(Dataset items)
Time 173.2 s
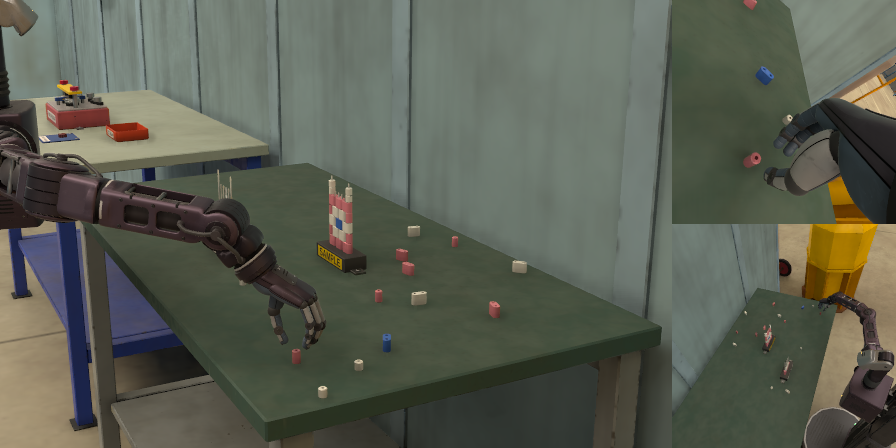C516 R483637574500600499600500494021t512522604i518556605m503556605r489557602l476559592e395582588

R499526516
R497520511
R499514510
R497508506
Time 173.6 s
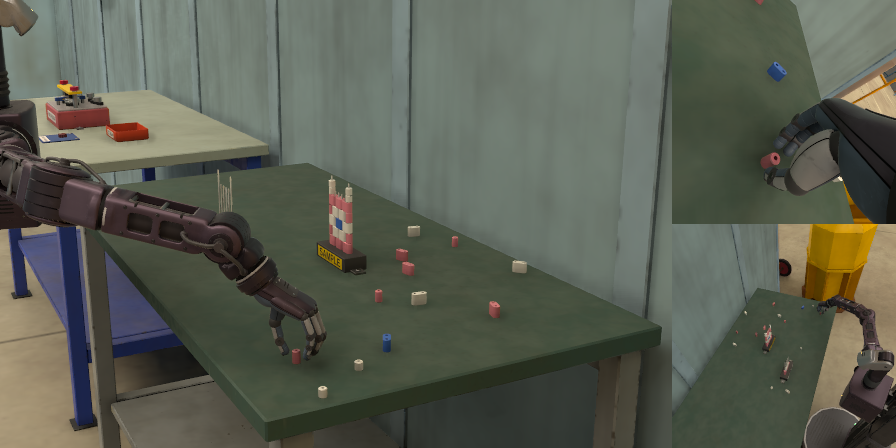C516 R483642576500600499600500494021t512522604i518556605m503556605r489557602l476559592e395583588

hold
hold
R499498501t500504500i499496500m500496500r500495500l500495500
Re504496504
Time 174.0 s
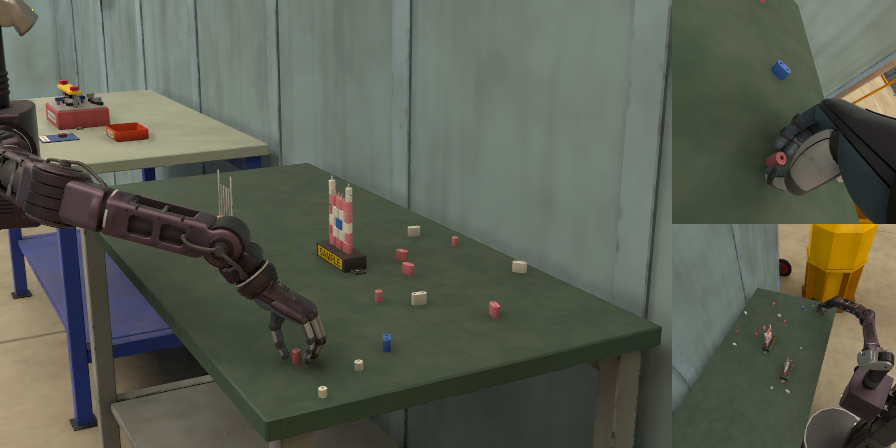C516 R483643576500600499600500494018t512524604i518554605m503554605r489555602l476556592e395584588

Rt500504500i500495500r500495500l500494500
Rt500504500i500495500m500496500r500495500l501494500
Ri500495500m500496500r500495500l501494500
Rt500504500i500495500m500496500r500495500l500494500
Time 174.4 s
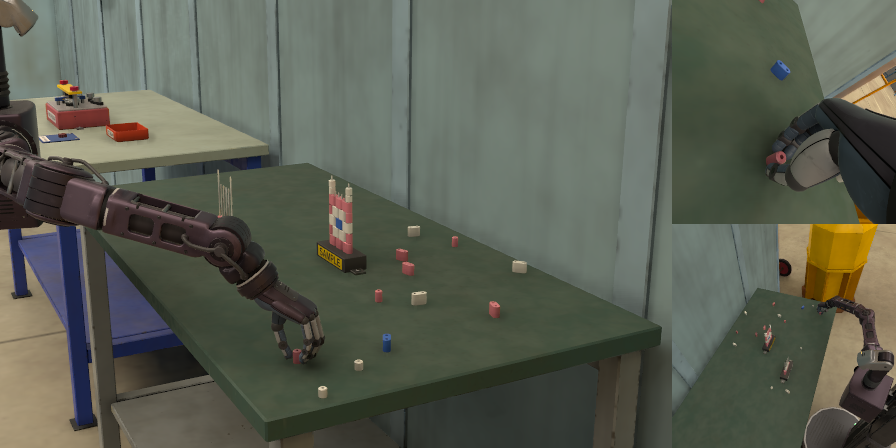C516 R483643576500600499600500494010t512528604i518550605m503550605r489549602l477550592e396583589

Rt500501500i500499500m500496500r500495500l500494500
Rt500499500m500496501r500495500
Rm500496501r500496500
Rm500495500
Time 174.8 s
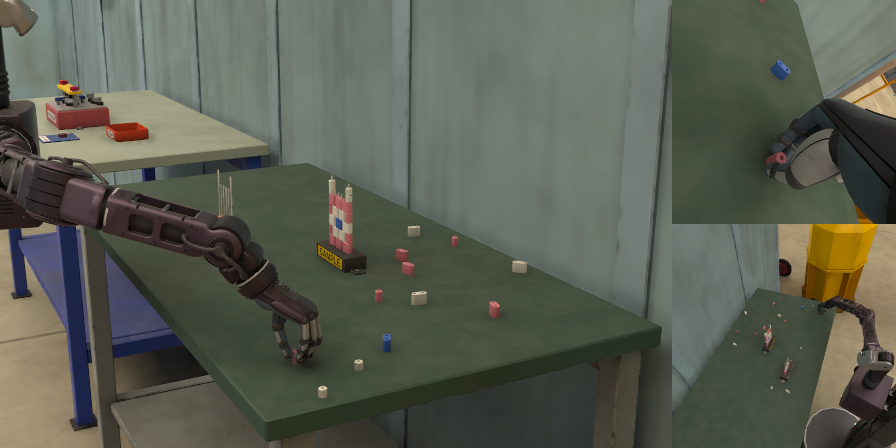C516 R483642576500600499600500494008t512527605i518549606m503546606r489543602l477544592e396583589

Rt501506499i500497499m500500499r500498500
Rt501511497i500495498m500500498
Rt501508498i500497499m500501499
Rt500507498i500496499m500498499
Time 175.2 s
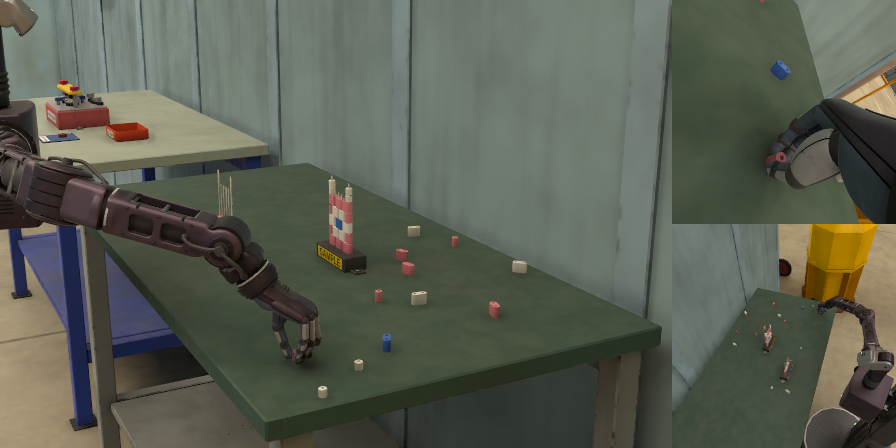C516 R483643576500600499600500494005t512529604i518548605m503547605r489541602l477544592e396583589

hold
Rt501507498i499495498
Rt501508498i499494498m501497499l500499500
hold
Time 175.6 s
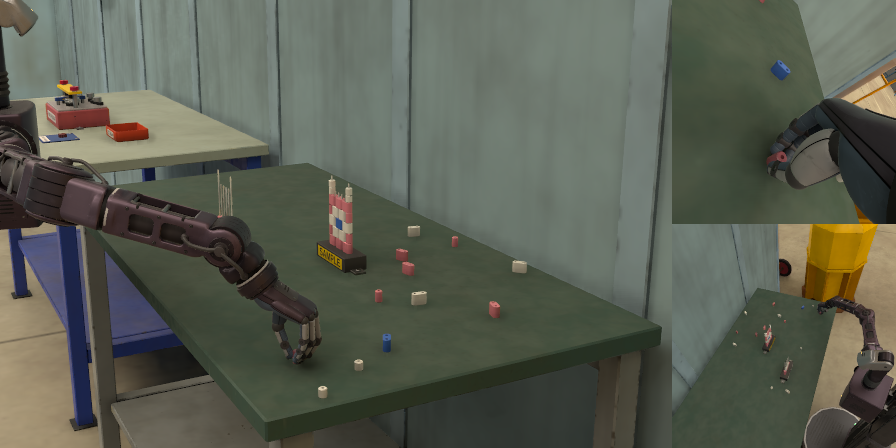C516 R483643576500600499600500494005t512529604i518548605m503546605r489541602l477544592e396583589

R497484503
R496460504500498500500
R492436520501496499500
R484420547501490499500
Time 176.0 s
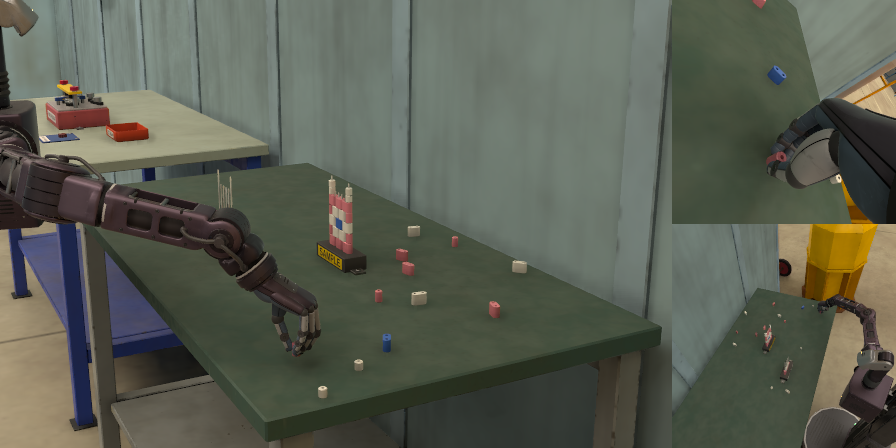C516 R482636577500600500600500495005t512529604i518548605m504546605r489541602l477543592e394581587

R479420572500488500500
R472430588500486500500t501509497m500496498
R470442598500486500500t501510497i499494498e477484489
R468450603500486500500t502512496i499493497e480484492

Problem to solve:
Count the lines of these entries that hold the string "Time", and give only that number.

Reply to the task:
8